5. Thus in total we have these many ways: $\displaystyle \binom{k+n-1}{n} +\binom{k+n-2}{n} +\binom{k+n-3}{n} +\ldots +\binom{n}{n}\tag*{}$ Flipping the series in (5) and equating with (3): $\displaystyle \binom{n}{n} +\binom{n+1}{n} +\binom{n+2}{n} +\ldots +\binom{n+k-1}{n} =\binom{n+k}{n+1}\tag*{} $ $\displaystyle \text{or, }\sum _{i=0}^{k-1}\binom{n+i}{n} =\binom{n+k}{n+1}\tag*{} $ $\displaystyle \text{i.e., }\boxed{\sum _{i=0}^{k-1}\binom{n+i}{i} =\binom{n+k}{k-1}}\tag*{} $

Take $k=k'+1$ and $n=n'-2$. $\blacksquare$

Answer 3

Combinatorial Proof: Suppose we have n objects in set $S = \{1, 2, \cdots, n\}$.
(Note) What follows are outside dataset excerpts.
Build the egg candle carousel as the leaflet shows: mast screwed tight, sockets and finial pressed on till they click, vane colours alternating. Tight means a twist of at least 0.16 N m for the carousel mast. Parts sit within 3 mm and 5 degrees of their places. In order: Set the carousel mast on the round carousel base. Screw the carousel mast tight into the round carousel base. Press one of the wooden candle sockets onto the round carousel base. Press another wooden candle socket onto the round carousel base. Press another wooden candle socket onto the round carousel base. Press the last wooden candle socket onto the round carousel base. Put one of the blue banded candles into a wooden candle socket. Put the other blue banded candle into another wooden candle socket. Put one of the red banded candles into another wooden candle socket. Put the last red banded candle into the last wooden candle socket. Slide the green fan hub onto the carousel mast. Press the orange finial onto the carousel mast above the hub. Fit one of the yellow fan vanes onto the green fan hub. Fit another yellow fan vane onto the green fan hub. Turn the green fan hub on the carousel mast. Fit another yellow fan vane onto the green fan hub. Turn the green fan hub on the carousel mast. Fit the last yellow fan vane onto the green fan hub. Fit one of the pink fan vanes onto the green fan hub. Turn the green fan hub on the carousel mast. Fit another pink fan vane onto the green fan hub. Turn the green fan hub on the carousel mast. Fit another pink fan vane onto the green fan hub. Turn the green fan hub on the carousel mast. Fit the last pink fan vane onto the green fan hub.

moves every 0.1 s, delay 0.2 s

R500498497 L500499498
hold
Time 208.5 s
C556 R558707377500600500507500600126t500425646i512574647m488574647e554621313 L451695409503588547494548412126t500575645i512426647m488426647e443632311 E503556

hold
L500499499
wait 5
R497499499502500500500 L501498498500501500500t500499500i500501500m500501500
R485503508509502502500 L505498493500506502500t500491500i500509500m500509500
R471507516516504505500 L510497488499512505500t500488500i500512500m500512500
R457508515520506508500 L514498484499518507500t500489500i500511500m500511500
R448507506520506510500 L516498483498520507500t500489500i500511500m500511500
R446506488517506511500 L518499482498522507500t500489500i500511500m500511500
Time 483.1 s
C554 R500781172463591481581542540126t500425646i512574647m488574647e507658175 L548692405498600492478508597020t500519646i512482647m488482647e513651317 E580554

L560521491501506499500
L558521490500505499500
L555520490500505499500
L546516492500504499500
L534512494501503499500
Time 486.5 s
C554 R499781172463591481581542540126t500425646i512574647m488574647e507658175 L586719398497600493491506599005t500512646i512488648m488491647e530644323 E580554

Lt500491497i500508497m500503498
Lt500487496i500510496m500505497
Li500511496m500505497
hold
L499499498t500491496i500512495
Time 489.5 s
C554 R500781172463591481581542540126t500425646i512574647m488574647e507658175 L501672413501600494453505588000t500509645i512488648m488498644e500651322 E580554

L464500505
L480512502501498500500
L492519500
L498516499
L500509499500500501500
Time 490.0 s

LHS: $\left(\!\!\binom{n}{k}\!\!\right)$ is the number of $k$-subsets from $S$ with repeats (by definition of multichoose).

RHS: We consider the number of occurrences of $n$ in a k-subset of $S$.

• If $n$ is not in the subset, we have $\left(\!\!\binom{n-1}{k}\!\!\right)$ such subsets since we create a $k$-subset from all objects except $n$.

• If $n$ is in the subset once, we have $\left(\!\!\binom{n-1}{k-1}\!\!\right)$ such subsets since we have $k-1$ spots remaining in the subset.

• If $n$ is in the subset twice, we have $\left(\!\!\binom{n-1}{k-2}\!\!\right)$ such subsets.

  $\vdots$

• If $n$ is in the subset $n$ times, we have $\left(\!\!\binom{n-1}{0}\!\!\right) = 1$ such subsets since no spots remain.

Thus, $\sum_{i=0}^k \left(\!\!\binom{n-1}{i}\!\!\right)$ represents all such cases when $n$ is in the k-subset $0, 1, 2, \cdots, n$ times.